Pain meds will definitely be taken and I must be as attractive as possible. My husband says I am already.

But I am like most women, skeptical of men’s opinions on beauty. Still, it’s nice to hear.

Monica The Patient

Published February 7, 2013 by coconutspeak

Diamonds are made via time and pressure. If this is the case, then I should be the Hope Diamond!

Okay, maybe just a tiny cubic zirconia. Point is, I miss driving, feeling normal and okay my sense of wholeness.

I am under complete bed rest at least 2 more weeks. Fun, right? Color me cabin fever!

And Valentine’s Day is my 13th wedding anniversary. I’d like to my husband something.

That’s it for Monica The Patient!

 

This Patient Is … Not

Published January 29, 2013 by coconutspeak

Altered, adjusted, hollowed out. That’s me. I guess that’s me. Maybe it’s who I am today.

Four days ago I got my hysterectomy. Today, my abdominal muscles loathe me.

Every single movement hurts like the devil. Before this, I thought I knew what fatigue was. I didn’t.

Sleep a little pointless sleep. Then move a bit more because it hurts, but you control it.

It’s insane to those from non-surgical realities. For me it’s a prison.

I am so off on several levels. I feel stupid, uneasy and scatterbrain. My memory is unreliable at best.

What is the upside? Love. Lots of love from husband, family and friends.

Everything is brought to me. I want for nothing but the eviction of pain.

I even got 2 dozen roses from sweethearted friend. Still, I want to recover.

 

Color Me Rampage … AAAARRRGGGHHHHH!

Published January 22, 2013 by coconutspeak

I was good today. Well, most of it. I made breakfast and dinner.

Babysat my sister Carmen while my mother and Scott went to Sam’s Club.

She shattered her ankle in 4 places last week and is in a wheelchair now.

I kept it together up until about 30 minutes ago. I had to cry. So I did.

I have to be at the hospital at 10:30 am on Friday. I doubt that I’ll sleep the night before.

And …. It started up again. Damn fibroids always making itself known!

I’m sure an ultra-Christian Republican invented fibroids!

Update

Published January 20, 2013 by coconutspeak

I’m temporarily back. I was dealing a plethora of minor disasters. My own medical status is one of them.

So the update on me is I am having my pre-op tests tomorrow and on Friday I become a surgical quasi-female.

I will be in the hospital at least overnight and severely missing my DVR and PC. Oh well. Such is life.

I am trying to make light of my hysterectomy.
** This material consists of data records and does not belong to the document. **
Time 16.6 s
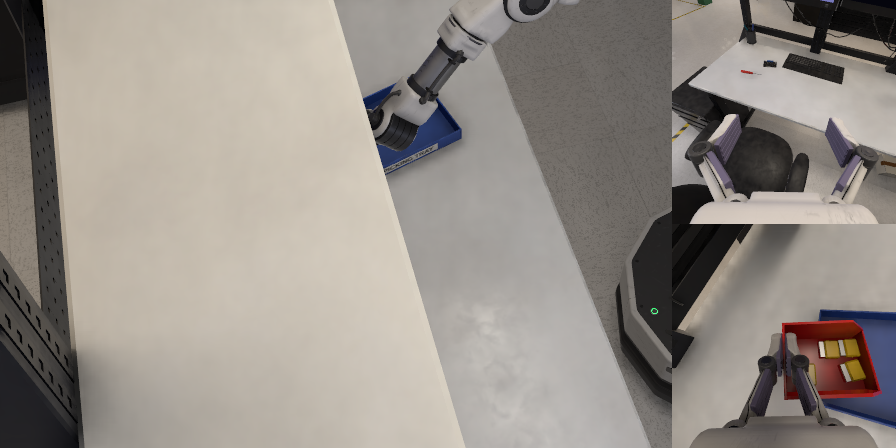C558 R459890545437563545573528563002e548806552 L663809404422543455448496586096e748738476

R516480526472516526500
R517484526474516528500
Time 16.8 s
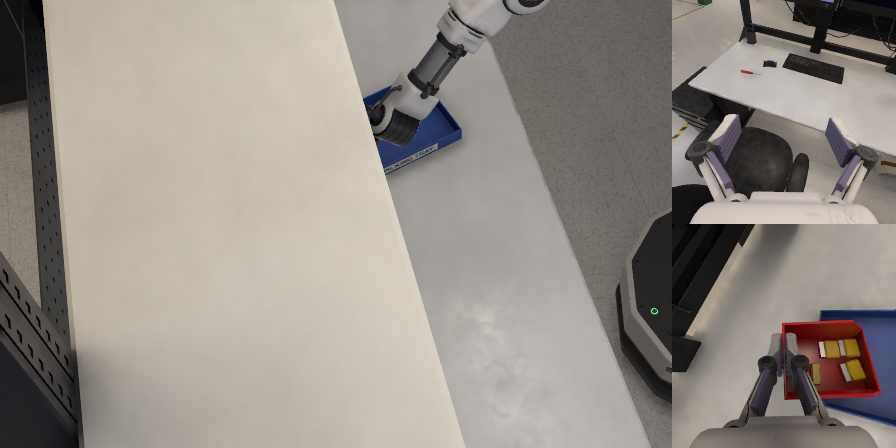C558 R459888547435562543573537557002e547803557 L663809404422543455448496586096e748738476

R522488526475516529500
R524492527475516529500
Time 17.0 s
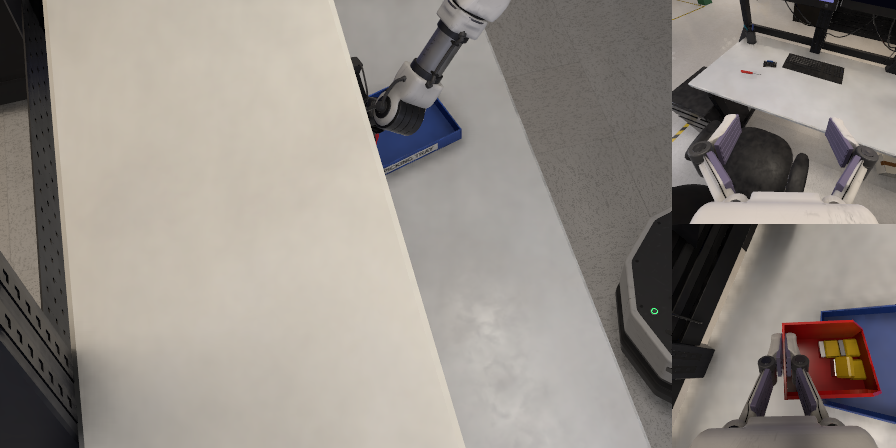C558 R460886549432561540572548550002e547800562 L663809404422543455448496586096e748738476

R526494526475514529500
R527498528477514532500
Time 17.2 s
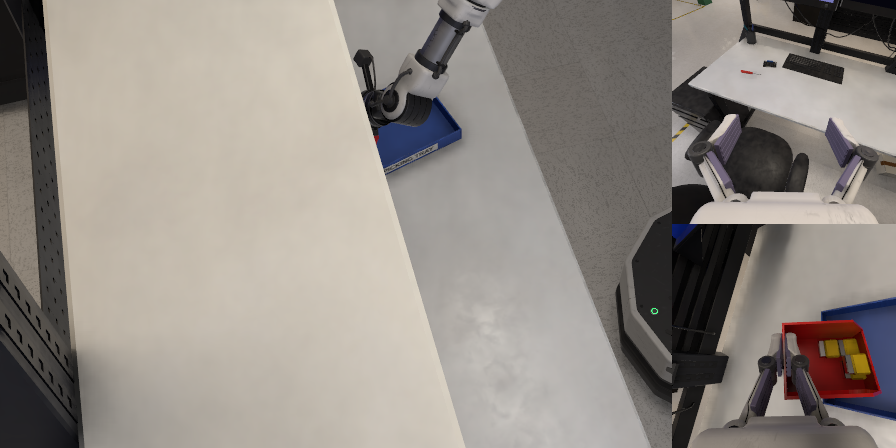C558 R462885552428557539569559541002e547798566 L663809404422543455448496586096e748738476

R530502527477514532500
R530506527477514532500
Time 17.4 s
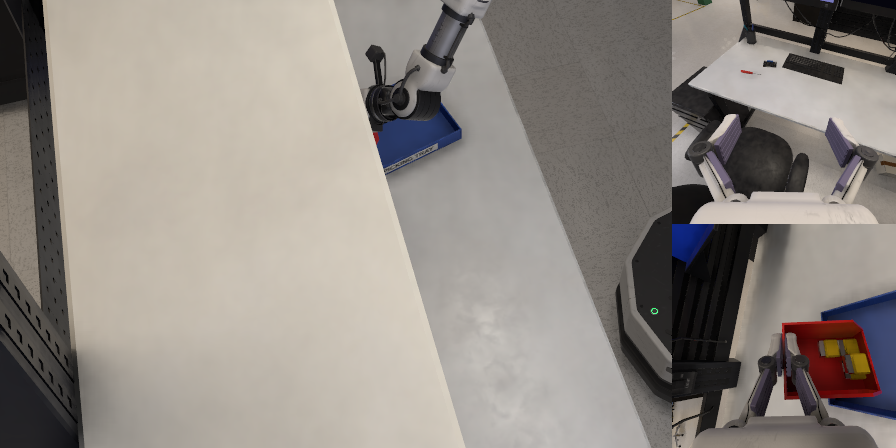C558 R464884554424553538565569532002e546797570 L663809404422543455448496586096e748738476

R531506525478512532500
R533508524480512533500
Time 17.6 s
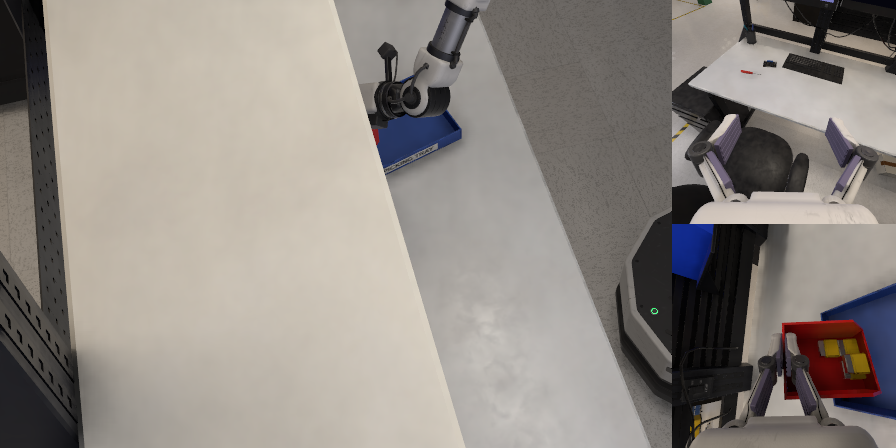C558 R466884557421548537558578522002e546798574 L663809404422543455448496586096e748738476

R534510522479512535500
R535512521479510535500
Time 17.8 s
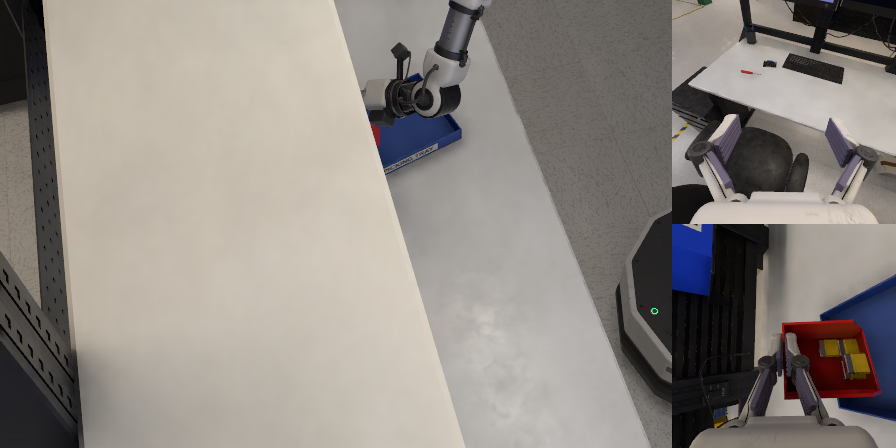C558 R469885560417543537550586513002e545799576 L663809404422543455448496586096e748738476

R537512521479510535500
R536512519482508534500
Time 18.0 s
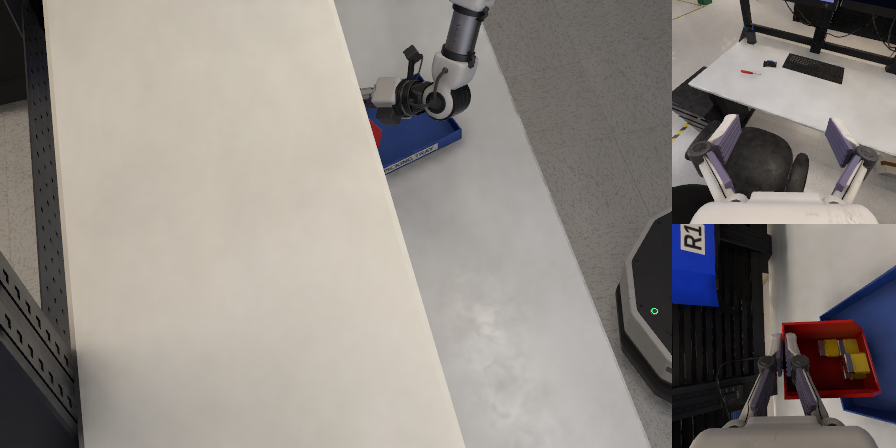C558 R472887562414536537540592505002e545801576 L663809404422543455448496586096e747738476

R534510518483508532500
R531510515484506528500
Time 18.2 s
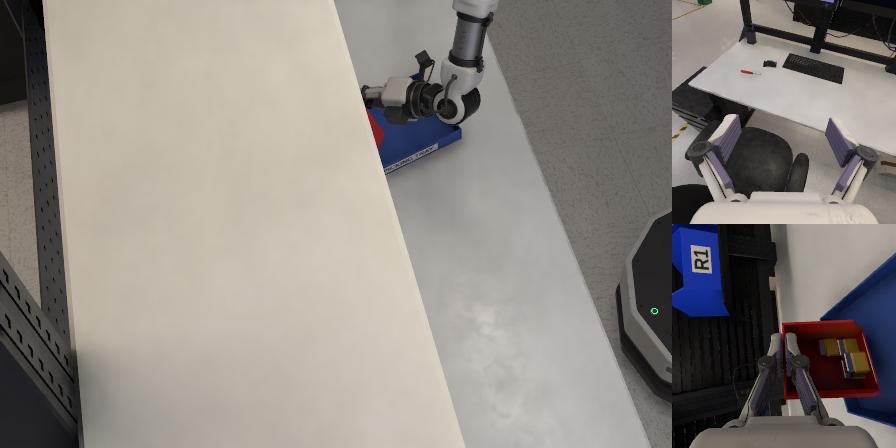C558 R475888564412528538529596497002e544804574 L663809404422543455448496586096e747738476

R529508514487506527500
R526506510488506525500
I am to lose my cervix as well as my uterus.

I am 43 years old, bipolar, Latina and will soon be relieved of my womanly organ.  I want this surgery.

I just hate what this surgery means to me. Sounds stupid to me when I say it in my head. Don’t worry. I’ll be okay.

Prudent Choice

Published January 7, 2013 by coconutspeak

The Bible has had points that I often refer to in my life. Matthew 5:30 currently applies to me.

It reads: And if your right hand causes you to sin, cut it off and throw it away.

It’s not my hand that has caused me sin for over 25 years, in one way or another. It’s what determines my gender.

Today I told my gynecologist to cut it off, once and for all. My reasons for this extreme choice are valid.

In the past 6 to 7 months, I have endured 3 gynecological surgeries. I thought the last one would end it. It didn’t.

This one is sure to end it. A uterus can’t grow back. So that’s it. End of story.

I’ll have my surgery and my life will be great, right ? The answer is yes … but. I feel this pain in the ass void.

I’m 43 years old, childless and seeking physical peace.  I know it sounds like I’m complaining.

Truth is, I don’t want to be pregnant. I don’t think a kid would be happy with crazy me.

I don’t think I have the emotional fortitude to deal with the terrible twos, sullen teenager and possibly a mentally ill child.

I am bipolar and mental illness is hereditary. All are logical points and I accept them.

Still, I am permanently altering my body. I’m killing the child-making variable and deep inside it hurts a little.